Ketiga, usaha pertambakan sangat dipengaruhi cuaca. Setiap tahun hasil perikanan di Surabaya makin turun. Seyogianya para pengusaha itu tidak dibebani PBB yang terus-menerus naik. Keempat, perubahan nilai jual objek pajak (NJOP) yang rencananya dilakukan sejak awal tahun harus memperhatikan Peraturan Menteri Keuangan Nomor 208/PMK. 07 Tahun 2018 tentang Pedoman Penilaian PBB. ”Sehingga kenaikan NJOP tidak dipukul rata,” papar Agoes.
Yang terakhir, dia menyuarakan upaya DPRD Surabaya yang membahas revisi Perda PBB sejak akhir 2018. Namun, di DPRD periode baru, perda itu belum disentuh sama sekali.
Pakar hukum Universitas Surabaya (Ubaya) Prof Eko Sagitario juga menagih revisi itu. Selama ini dia juga mengawal pansus dalam pembahasannya. Dia mengusulkan agar raperda tersebut dibahas lagi tanpa memulai dari nol. ”Yang sudah dikerjakan saja dilanjutkan. Saya berharap usulan saya direalisasi,” ujar guru besar pertama Ubaya itu.
Sebelumnya, Badan Pengelolaan Keuangan dan Pajak Daerah (BPKPD) menerangkan, kenaikan PBB terjadi karena beban belanja naik. Ada kenaikan beban belanja hingga Rp 800 miliar yang membuat APBD 2020 menembus Rp 10,3 triliun. Akibatnya, target PBB dinaikkan dari Rp 1,155 triliun menjadi Rp 1,307 triliun.

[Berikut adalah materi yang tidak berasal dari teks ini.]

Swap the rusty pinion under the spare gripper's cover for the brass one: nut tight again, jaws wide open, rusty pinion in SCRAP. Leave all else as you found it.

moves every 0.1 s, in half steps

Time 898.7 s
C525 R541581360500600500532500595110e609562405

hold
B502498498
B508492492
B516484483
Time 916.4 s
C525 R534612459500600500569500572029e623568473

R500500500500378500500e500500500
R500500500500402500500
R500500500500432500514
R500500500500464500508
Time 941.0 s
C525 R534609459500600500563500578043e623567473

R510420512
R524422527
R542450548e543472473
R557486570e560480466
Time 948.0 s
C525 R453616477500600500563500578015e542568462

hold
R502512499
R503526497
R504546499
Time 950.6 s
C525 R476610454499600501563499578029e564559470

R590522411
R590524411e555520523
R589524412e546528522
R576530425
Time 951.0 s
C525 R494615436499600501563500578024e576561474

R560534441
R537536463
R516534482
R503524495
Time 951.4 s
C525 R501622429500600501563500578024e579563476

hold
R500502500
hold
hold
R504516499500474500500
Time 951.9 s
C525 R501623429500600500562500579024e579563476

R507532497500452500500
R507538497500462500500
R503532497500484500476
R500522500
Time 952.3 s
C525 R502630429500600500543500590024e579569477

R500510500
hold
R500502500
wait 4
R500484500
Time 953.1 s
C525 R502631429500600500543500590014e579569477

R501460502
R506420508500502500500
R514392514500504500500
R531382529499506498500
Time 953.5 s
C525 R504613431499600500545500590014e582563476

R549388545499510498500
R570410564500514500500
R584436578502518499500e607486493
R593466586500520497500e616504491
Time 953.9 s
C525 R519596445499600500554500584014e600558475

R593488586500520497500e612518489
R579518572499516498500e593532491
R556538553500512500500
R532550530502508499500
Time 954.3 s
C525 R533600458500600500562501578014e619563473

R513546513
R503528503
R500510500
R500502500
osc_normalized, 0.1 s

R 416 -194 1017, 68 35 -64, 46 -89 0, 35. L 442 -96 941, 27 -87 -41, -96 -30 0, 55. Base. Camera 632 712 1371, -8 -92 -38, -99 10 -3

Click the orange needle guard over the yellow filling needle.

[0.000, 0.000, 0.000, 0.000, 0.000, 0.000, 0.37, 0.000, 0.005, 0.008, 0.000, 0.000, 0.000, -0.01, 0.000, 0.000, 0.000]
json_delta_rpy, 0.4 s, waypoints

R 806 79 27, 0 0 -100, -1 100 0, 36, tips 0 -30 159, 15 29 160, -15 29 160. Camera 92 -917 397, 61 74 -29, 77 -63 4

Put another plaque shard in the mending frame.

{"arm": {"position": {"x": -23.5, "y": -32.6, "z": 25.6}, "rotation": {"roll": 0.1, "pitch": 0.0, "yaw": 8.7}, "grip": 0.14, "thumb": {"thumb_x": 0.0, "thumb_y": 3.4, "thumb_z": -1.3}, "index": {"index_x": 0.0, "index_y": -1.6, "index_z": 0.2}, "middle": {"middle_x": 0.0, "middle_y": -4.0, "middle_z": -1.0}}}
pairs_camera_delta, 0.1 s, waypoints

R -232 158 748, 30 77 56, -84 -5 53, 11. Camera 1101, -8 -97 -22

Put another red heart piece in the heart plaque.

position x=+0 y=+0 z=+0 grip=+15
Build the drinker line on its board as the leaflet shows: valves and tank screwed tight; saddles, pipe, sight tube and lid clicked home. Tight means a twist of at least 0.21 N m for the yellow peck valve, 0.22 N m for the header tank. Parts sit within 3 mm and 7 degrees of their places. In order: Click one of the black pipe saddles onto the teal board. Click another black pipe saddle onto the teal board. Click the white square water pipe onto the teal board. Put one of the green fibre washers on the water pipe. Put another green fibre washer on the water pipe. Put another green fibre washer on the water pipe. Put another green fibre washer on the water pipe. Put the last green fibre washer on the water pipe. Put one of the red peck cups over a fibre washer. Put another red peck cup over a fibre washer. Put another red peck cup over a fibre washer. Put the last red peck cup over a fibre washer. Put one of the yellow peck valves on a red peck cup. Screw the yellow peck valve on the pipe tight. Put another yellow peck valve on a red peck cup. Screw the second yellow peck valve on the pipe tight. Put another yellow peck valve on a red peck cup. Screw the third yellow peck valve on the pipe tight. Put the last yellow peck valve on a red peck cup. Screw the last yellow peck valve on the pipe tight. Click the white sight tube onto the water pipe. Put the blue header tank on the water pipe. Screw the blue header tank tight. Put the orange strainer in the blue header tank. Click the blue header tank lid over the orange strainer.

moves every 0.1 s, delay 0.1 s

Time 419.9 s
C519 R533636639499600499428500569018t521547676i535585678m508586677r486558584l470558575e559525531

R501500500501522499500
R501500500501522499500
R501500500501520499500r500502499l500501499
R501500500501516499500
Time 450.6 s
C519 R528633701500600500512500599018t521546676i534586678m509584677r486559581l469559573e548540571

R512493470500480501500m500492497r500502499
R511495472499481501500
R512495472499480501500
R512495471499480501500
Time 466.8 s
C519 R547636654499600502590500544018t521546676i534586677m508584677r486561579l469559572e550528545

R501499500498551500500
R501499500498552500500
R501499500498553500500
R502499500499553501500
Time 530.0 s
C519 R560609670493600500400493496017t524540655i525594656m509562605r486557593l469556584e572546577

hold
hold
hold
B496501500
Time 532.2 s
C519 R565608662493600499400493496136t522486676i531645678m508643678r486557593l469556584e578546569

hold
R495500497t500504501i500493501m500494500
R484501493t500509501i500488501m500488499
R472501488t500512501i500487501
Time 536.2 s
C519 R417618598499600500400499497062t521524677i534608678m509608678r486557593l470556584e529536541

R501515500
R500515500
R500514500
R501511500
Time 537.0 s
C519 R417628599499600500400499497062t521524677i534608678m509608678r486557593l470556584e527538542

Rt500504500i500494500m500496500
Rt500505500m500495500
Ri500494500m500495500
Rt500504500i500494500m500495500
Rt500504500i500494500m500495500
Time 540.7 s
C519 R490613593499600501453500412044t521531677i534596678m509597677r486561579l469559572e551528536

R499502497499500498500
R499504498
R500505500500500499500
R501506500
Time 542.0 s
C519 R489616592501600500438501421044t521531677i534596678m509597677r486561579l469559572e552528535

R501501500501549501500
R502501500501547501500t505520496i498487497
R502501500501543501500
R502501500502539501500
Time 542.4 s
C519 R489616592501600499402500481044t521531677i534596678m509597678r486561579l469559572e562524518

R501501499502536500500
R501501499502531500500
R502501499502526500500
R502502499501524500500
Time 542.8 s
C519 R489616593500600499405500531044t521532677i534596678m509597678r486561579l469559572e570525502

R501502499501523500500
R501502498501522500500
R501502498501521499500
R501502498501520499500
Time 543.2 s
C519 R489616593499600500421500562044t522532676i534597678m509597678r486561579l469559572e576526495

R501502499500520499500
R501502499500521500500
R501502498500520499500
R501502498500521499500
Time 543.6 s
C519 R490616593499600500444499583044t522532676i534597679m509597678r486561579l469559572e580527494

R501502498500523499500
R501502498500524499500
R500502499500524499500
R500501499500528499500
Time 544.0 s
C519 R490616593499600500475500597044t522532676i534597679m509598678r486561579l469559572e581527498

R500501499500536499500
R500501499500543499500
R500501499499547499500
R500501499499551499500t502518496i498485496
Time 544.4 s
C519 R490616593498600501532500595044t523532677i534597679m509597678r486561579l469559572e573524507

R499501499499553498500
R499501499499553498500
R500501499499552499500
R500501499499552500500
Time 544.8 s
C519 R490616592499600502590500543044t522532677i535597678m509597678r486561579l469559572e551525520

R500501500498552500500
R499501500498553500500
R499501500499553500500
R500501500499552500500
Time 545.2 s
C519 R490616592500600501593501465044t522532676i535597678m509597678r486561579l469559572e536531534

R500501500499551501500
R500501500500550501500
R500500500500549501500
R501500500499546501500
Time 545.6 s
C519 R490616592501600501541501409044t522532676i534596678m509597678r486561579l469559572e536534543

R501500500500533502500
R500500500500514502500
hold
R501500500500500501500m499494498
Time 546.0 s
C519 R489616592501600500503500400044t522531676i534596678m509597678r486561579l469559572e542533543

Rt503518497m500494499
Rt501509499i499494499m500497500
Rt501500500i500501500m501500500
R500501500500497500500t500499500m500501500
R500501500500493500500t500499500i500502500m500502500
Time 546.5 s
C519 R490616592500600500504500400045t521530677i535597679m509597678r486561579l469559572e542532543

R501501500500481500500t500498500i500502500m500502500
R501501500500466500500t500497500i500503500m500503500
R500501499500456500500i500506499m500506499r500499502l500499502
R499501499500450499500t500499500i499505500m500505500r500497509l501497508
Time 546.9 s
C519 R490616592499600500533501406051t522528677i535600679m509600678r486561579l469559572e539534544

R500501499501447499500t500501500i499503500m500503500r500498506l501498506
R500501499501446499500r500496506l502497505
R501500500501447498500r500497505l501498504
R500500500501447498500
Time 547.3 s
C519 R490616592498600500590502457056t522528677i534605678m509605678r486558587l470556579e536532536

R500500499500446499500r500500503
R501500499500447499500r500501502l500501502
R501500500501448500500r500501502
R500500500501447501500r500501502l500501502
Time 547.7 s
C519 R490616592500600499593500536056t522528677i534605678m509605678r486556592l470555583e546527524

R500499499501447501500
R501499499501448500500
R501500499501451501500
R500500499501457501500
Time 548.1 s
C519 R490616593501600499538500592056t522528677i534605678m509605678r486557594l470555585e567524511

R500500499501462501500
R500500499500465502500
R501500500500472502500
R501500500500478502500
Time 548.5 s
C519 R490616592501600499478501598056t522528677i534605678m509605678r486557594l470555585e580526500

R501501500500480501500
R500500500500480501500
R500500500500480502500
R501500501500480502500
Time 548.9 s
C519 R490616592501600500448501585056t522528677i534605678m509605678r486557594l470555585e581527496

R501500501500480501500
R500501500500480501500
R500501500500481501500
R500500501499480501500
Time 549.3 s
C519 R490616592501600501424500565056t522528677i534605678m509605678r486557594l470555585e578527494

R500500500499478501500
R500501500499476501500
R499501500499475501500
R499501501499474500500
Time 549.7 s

Eko paham dengan kenaikan belanja tersebut. Namun, dia berharap pemerintah tak hanya mengandalkan pendapatan dari sektor pajak. Menurut dia, itu tak beda jauh dengan upeti di sistem pemerintahan monarki. ”Indonesia kan tidak begitu. Cari pendapatan dari badan usaha lah,” katanya.